A Republican state senator, Danny Britt, said during a committee hearing on Monday that Zarutska’s death influenced the drafting of the bill.
“When we were drafting this bill, a lot of it was looking at the situation that happened in Charlotte,” Mr. Britt said. “It just so happens that the provisions that we have and the decisions that have been made, have rendered that death penalty inoperable.”
Zarutska’s murder gripped the nation due in part to Brown’s previous arrests and questions about why he was not in jail. Brown was involved in four different cases when he was 22 and faced charges of shoplifting, larceny, breaking and entering, and felony conspiracy, and he was convicted on all charges but felony conspiracy. A year later, Brown was charged for pulling a gun on a man in an apartment complex, for which he pleaded guilty and was sentenced to six to eight years in prison.

In January, Brown was charged with misuse of 911 after an incident at a hospital when he claimed someone gave him a “manmade material” that controlled him. Brown called 911 while officers were on the scene and asked to speak with the police. He was later released without bail.
In July, a judge granted Brown’s defense attorneys’ request to have him evaluated for mental competency.
“Iryna’s Law” also makes a series of changes to North Carolina’s criminal law, such as the creation of a new category of “violent offenses” that requires GPS monitoring, house arrest, or secured bond for the suspect, and eliminates cashless bail. It also requires judges to consider a defendant’s criminal history while determining pretrial release conditions, and to provide a written explanation for their decision.

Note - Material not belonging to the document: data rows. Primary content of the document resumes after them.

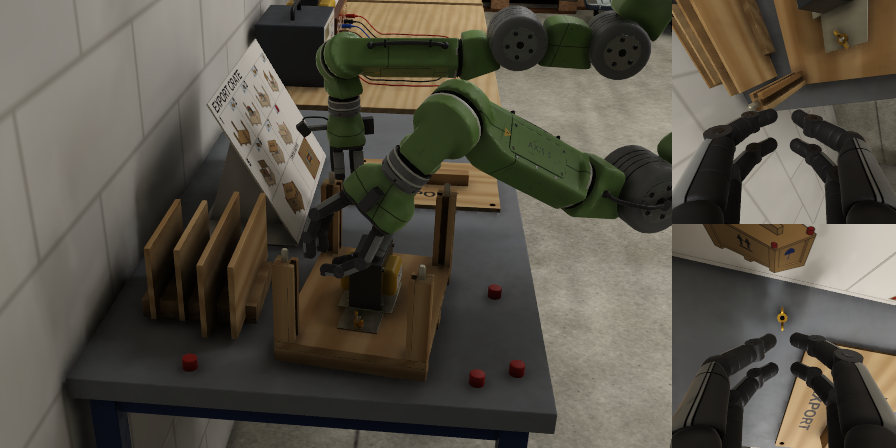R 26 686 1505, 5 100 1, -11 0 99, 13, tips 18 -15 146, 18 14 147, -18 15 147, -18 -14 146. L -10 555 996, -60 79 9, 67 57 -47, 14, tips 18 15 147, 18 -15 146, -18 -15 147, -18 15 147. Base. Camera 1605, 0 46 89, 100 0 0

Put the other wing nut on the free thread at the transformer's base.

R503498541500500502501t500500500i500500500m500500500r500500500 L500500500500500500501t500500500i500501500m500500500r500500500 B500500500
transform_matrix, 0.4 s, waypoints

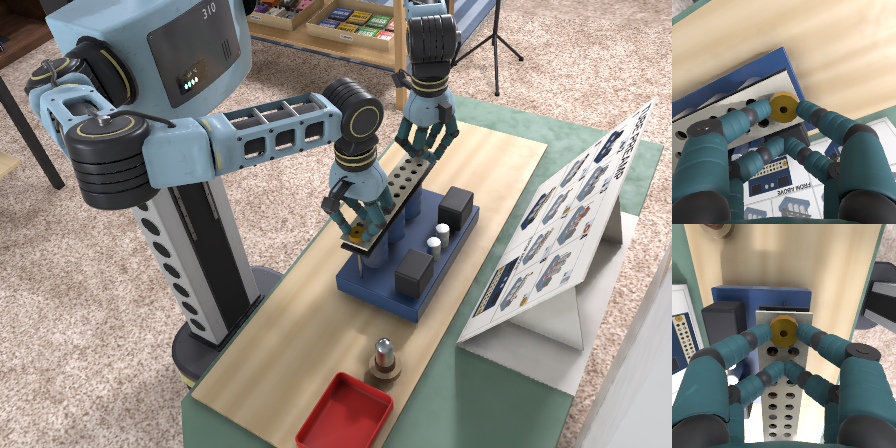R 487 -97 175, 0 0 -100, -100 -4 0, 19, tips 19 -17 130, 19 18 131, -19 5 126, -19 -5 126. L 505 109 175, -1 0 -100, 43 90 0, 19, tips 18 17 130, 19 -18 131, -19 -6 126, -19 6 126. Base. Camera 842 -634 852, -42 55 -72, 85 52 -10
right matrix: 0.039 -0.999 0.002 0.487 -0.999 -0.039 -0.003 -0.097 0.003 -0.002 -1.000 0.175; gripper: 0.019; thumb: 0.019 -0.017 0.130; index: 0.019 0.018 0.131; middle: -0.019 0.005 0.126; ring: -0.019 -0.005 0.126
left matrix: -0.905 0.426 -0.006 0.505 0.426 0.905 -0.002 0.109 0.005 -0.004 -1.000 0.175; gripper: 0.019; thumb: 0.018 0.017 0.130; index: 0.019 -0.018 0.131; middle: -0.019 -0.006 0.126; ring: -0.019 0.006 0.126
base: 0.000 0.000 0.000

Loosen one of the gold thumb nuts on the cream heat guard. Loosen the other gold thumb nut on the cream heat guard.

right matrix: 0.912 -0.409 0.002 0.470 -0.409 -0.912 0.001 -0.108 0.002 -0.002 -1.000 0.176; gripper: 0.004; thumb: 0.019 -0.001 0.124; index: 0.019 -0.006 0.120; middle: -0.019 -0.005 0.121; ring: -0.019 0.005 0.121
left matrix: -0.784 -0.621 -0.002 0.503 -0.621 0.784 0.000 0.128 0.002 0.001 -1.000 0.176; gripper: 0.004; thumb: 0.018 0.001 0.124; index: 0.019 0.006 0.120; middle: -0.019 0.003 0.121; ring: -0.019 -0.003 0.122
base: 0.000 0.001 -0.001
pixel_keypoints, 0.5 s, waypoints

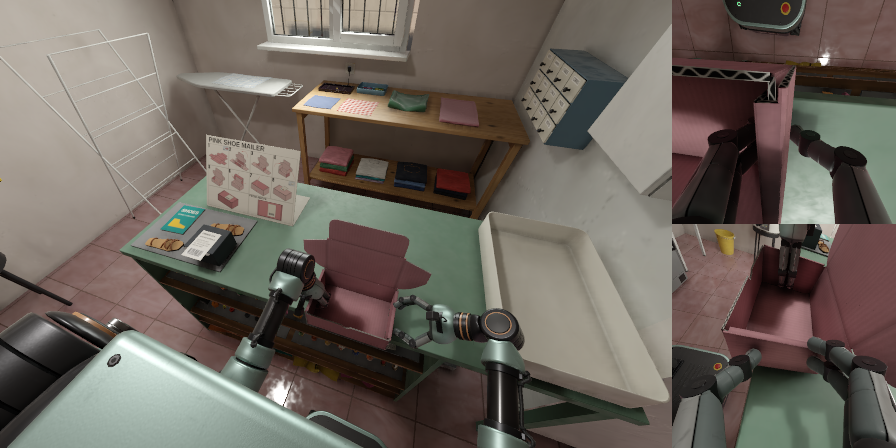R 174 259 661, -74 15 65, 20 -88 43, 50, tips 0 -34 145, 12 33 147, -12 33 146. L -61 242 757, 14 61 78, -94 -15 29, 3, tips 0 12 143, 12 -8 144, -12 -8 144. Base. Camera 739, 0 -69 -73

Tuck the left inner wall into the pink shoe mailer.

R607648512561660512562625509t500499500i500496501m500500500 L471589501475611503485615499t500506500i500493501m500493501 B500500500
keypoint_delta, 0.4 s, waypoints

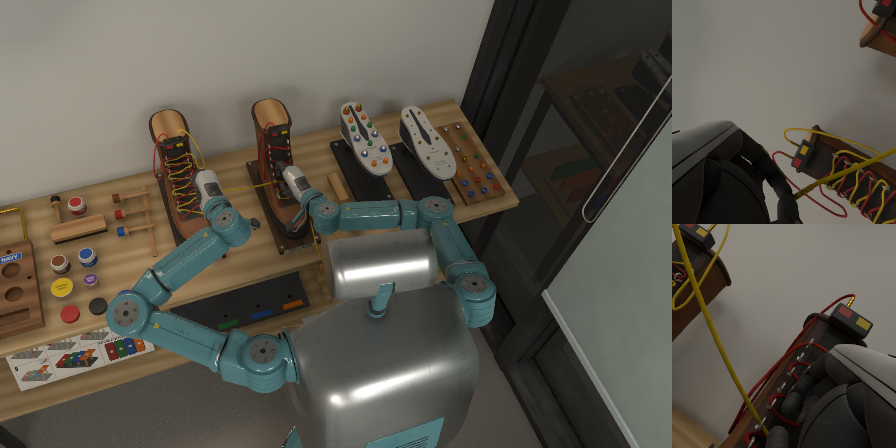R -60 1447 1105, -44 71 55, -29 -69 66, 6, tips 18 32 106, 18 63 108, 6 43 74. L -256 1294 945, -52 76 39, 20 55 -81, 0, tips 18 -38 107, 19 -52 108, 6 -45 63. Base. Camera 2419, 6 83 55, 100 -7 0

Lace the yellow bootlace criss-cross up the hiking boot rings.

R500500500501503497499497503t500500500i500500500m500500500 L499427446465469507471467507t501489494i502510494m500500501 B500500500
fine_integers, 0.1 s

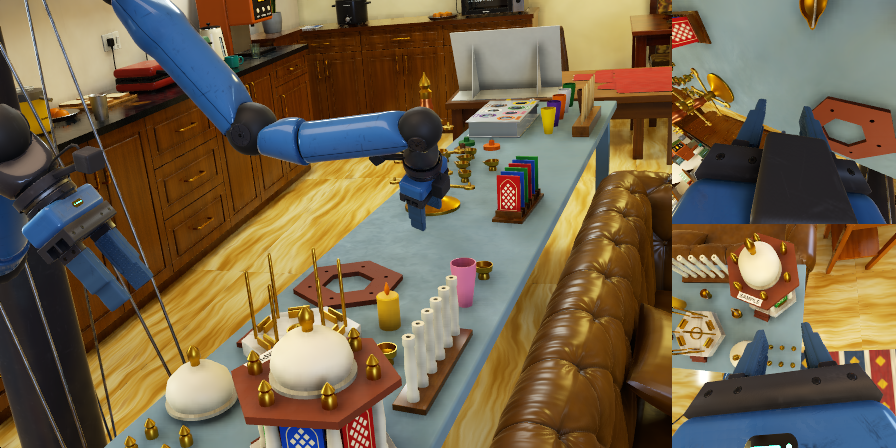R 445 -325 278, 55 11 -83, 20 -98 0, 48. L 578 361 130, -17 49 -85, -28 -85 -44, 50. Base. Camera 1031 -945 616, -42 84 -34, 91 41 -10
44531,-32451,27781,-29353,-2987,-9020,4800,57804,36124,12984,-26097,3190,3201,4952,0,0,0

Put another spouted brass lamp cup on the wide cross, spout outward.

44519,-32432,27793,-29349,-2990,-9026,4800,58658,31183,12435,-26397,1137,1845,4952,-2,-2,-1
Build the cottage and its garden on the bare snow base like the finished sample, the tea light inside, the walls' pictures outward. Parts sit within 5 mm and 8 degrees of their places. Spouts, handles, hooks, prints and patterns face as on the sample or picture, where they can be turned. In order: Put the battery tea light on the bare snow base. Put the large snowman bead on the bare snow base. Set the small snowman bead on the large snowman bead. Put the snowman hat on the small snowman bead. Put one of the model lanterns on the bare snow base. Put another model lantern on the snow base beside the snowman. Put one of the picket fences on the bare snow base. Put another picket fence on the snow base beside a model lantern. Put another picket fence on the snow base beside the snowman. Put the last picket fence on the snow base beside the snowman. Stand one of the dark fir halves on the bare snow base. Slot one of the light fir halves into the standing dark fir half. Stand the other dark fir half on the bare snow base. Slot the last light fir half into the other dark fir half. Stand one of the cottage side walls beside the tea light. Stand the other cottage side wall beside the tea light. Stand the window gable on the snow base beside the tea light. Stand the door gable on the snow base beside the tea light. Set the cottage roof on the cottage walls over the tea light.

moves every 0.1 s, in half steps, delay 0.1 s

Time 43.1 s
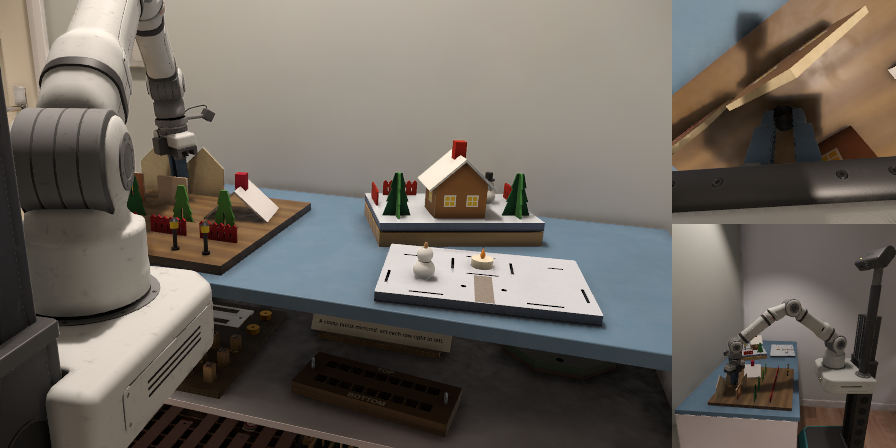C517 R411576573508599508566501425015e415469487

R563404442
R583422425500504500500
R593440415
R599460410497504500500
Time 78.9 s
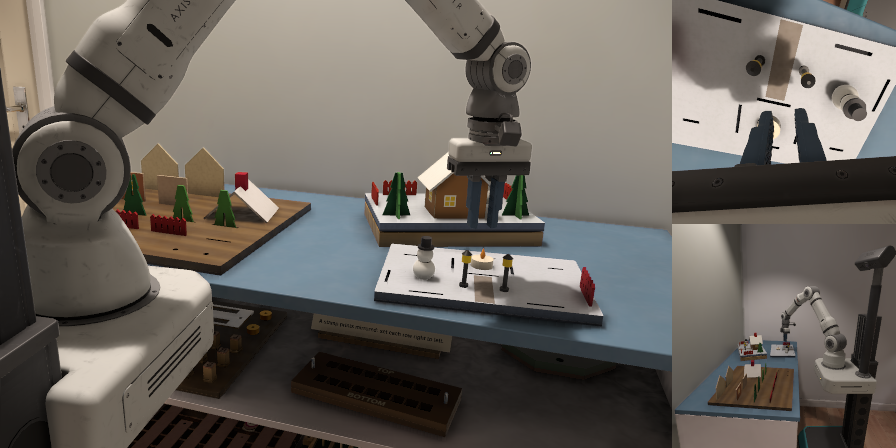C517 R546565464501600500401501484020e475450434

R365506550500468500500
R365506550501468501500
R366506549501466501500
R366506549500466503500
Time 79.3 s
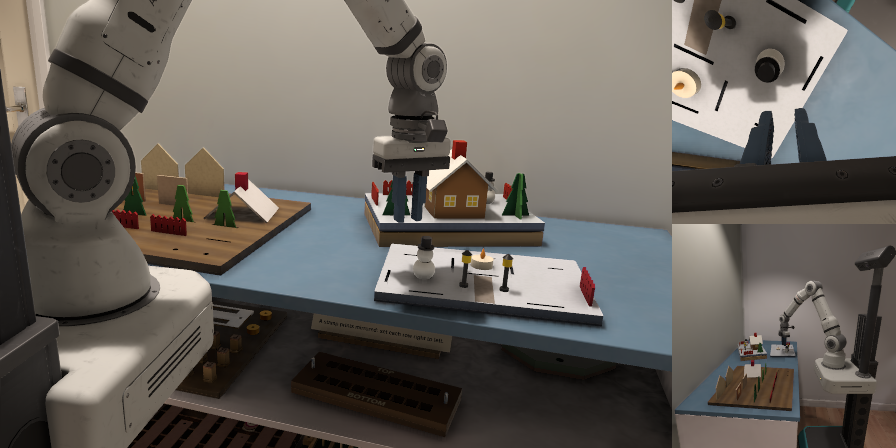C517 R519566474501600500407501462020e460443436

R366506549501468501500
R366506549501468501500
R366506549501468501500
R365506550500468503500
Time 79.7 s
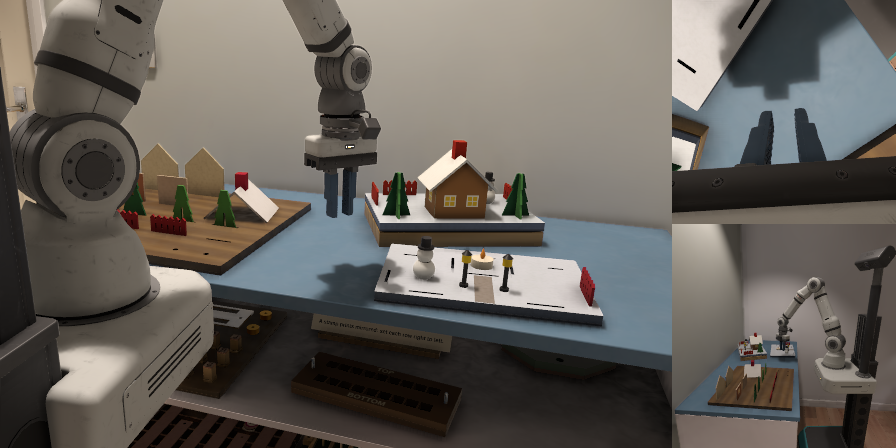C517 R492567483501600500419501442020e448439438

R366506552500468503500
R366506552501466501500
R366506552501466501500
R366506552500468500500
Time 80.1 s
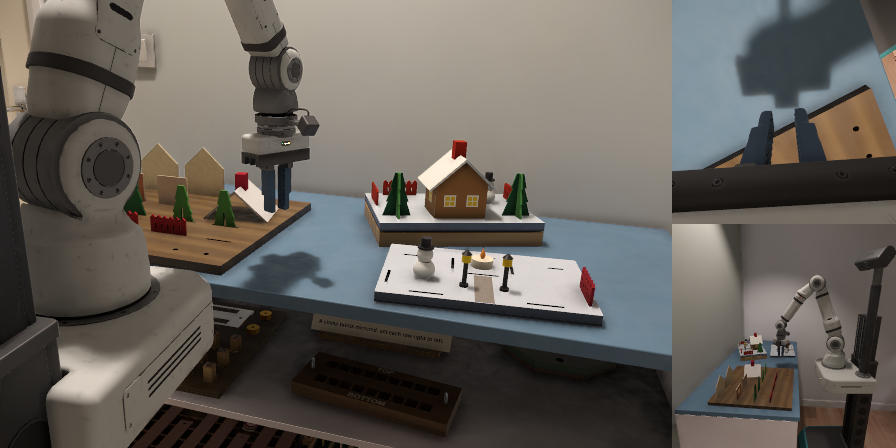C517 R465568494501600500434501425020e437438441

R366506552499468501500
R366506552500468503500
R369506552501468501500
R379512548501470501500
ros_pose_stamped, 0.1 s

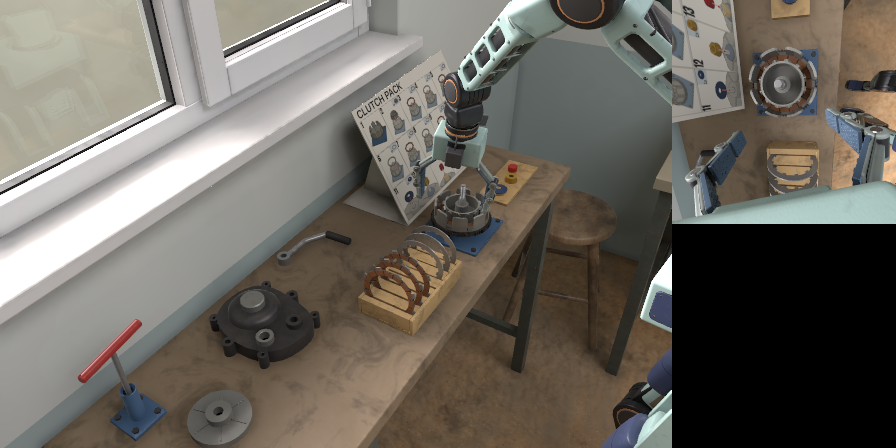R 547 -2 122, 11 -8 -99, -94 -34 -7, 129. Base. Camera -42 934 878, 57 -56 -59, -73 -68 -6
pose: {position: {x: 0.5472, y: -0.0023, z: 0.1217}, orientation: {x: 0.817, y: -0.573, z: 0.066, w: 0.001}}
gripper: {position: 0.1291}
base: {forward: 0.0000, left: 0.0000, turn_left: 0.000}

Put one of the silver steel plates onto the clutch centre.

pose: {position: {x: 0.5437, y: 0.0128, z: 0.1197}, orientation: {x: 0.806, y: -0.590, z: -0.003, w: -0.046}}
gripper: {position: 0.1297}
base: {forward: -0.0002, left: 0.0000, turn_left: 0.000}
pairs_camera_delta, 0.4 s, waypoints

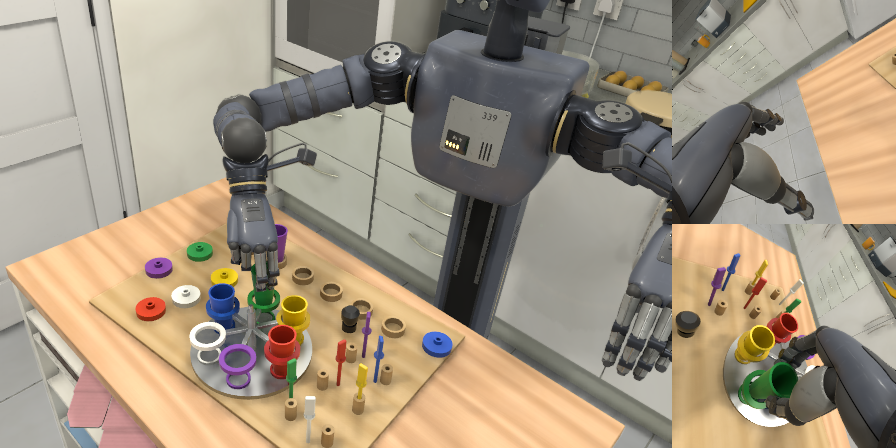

Additionally, the bill creates new protocols for judges to order a mental health evaluation for involuntary commitment.

The amendment states that committing a capital felony on public transportation would make a defendant eligible for the death penalty.
The Republican-controlled legislature’s bill seeks to override less stringent criminal justice systems in cities like Charlotte, which are governed by Democrats.
Another Republican senator, Phil Berger, said Zarutska “was failed because there’s a system that would allow someone like that to exhibit the sorts of problematic behaviors without there being any intervention.”